Go Back   Home Recording Forum > Recording Engineers / Producers > Solve Technical Issues

Solve Technical Issues Having technical problems with your home recording gear? Ths is the forum for you.

Reply
 
LinkBack Thread Tools Display Modes
  #1 (permalink)  
Old 03-22-2008, 12:21 AM
New Member
 
Join Date: Mar 2008
Posts: 1
Rep Power: 0
thirteeninvitations is on a distinguished road
Question Newbie In Desperate Need of Help

I have been trying to get a good drum sound for a few weeks now, but it only seems to be getting worse... So any help I can get would be very much appreciated.

My setup so far:

Interface with up to 16 tracks going into computer. (no latency issues)
Mic for each of 5 toms + snare
Mic inside kick, and Mic just infront of kick (catches a punchy sound)
4 condenser mics above the cymbals

I have tried moving the condenser mics close, further away, and sometimes I will put one close to the snare and ride. Then I will hit record and play some beats. After that I pan everything (or already had it pre-panned).

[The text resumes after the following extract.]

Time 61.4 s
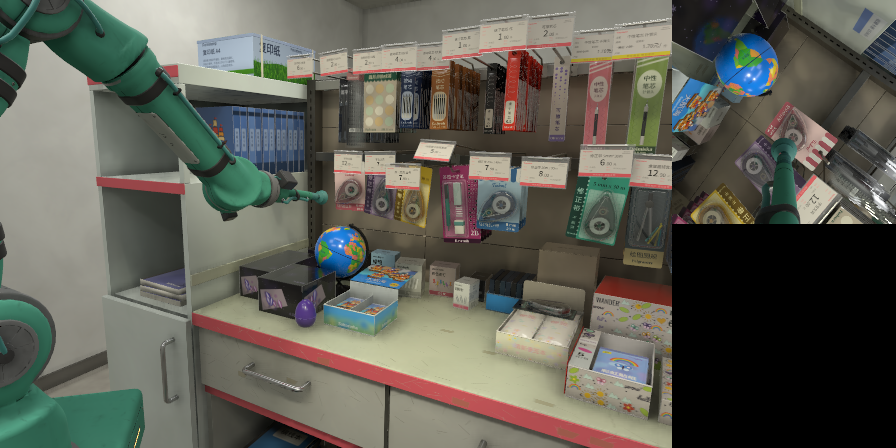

Then I will try to get the volumes right, and use the software to process the drums. So far I used some gates on about everything, but only have decent results on the snare, kick and a little on the toms. When I use gates I can then use replacement on those tracks, but preferably don't like doing this. It makes the recording sound better, but there must be a way to make it sound good without doing this.

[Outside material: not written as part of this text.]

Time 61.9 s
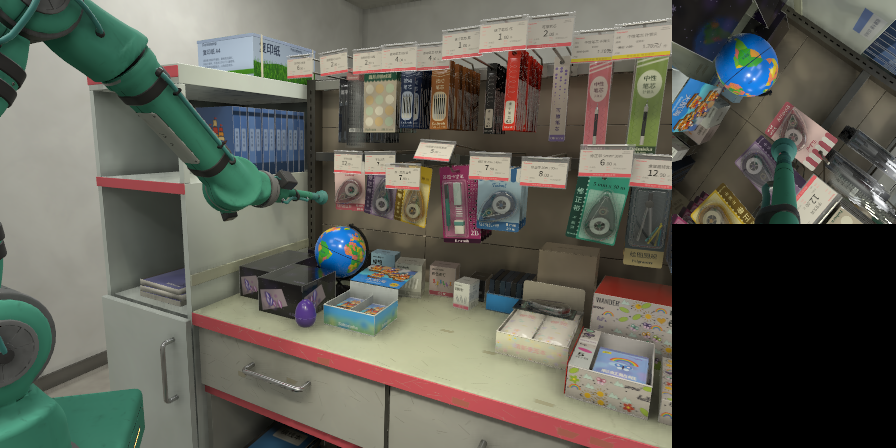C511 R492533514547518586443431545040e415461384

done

The overheads/condensers catch the entire kit, so it seems almost impossible to gate them, because the cymbals don't jump out enough, in fact, the snare usually is the loudest signal coming through them. I was hoping to find a way to isolate the cymbals. The closest I got to this was when setting the mics very close to the hi-hat, or ride, and opening up a EQ filter and dropping all the low frequencies, and then using a gate on it. Once more, the snare is usually still cutting through to hard (so does kick and toms at times).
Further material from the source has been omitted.